ASCO-GU 2021: L’immunothérapie adjuvante perce dans les cancers de vessie opérés et à très haut risque de rechute :

Rédigé le 16/02/2021
Sylvain LADOIRE

L’étude CheckMate 274 est une étude de phase III ayant randomisé 699 patients opérés d’un cancer  urothélial (79% de tumeur de vessie et 21% de tumeurs du haut appareil) localisé à très haut risque de rechute, à savoir :

  • ypT2-T4a ou ypN+ après chimiothérapie néoadjuvante à base de cisplatine,

  • ou pT3-T4a ou pN+ en l’absence de chimiothérapie néoadjuvante et d’éligibilité (ou refus) à une chimiothérapie adjuvante à base de cisplatine.

    Les patients ont reçu en post opératoire soit du nivolumab, soit un placebo tous les 15 jours pendant 1 an.

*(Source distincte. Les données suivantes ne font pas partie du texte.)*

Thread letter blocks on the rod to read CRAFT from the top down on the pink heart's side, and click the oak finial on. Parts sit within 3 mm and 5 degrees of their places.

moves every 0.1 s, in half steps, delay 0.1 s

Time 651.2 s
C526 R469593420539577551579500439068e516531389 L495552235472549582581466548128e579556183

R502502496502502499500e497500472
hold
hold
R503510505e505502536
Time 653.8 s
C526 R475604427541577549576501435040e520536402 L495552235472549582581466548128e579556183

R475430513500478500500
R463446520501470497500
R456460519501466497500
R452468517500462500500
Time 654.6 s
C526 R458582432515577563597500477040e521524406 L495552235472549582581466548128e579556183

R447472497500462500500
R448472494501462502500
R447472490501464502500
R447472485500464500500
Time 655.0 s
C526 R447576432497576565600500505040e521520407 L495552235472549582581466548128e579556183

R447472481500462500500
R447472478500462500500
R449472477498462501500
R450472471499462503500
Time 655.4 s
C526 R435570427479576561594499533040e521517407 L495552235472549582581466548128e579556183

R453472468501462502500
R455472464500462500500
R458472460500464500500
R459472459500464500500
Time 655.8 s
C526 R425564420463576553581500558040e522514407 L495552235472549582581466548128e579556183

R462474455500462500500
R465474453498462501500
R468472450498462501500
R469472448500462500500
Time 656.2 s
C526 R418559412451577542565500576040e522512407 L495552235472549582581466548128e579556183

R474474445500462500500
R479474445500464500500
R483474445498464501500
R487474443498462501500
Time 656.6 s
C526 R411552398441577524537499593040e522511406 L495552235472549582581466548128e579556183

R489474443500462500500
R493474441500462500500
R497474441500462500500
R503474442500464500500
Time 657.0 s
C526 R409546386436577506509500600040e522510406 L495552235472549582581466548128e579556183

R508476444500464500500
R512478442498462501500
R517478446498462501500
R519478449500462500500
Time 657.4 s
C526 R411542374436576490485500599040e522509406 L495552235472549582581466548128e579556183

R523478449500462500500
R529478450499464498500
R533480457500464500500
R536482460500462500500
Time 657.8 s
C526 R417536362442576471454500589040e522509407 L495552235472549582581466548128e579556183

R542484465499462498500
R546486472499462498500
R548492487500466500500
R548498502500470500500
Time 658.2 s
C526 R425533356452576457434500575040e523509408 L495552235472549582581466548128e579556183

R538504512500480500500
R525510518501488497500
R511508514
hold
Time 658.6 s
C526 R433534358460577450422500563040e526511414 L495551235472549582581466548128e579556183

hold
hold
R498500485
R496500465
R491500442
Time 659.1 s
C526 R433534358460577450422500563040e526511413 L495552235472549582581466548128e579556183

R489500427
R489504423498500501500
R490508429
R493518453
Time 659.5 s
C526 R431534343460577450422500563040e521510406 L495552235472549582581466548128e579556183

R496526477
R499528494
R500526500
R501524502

L’objectif principal de l’essai était l’amélioration de la DFS dans la population globale et la population avec une tumeur PD-L1 + (28-8 pharmDx, 40% des tumeurs).

Avec un suivi médian de 20 mois, le traitement adjuvant par nivolumab a significativement amélioré la DFS par rapport au groupe placebo, dans la population globale (HR 0.70 [IC98 0.54-0.89], p<0.001, et encore plus dans la population PD-L1+ (HR 0.53 [IC98 0.34-0.84], p<0.001).

La survie sans métastase était également significativement améliorée, mais en revanche les données de survie globales sont encore actuellement immatures.

La tolérance était conforme a ce qui est attendu avec une monothérapie anti-PD-1 (à noter 2 décès toxiques par pneumopathie interstitielle rapportés au nivolumab). 13% des patients du bras nivolumab ont dû arrêter le traitement en raison d’une toxicité en rapport avec le traitement.

Ces résultats sont donc incontestablement positifs et contrastent avec ceux négatifs obtenus dans le même setting avec l’atezolizumab dans l’essai IMVigor 010. Pour autant, il semble important d’attendre les données de survie globale avant de faire du nivolumab adjuvant un standard dans cette population.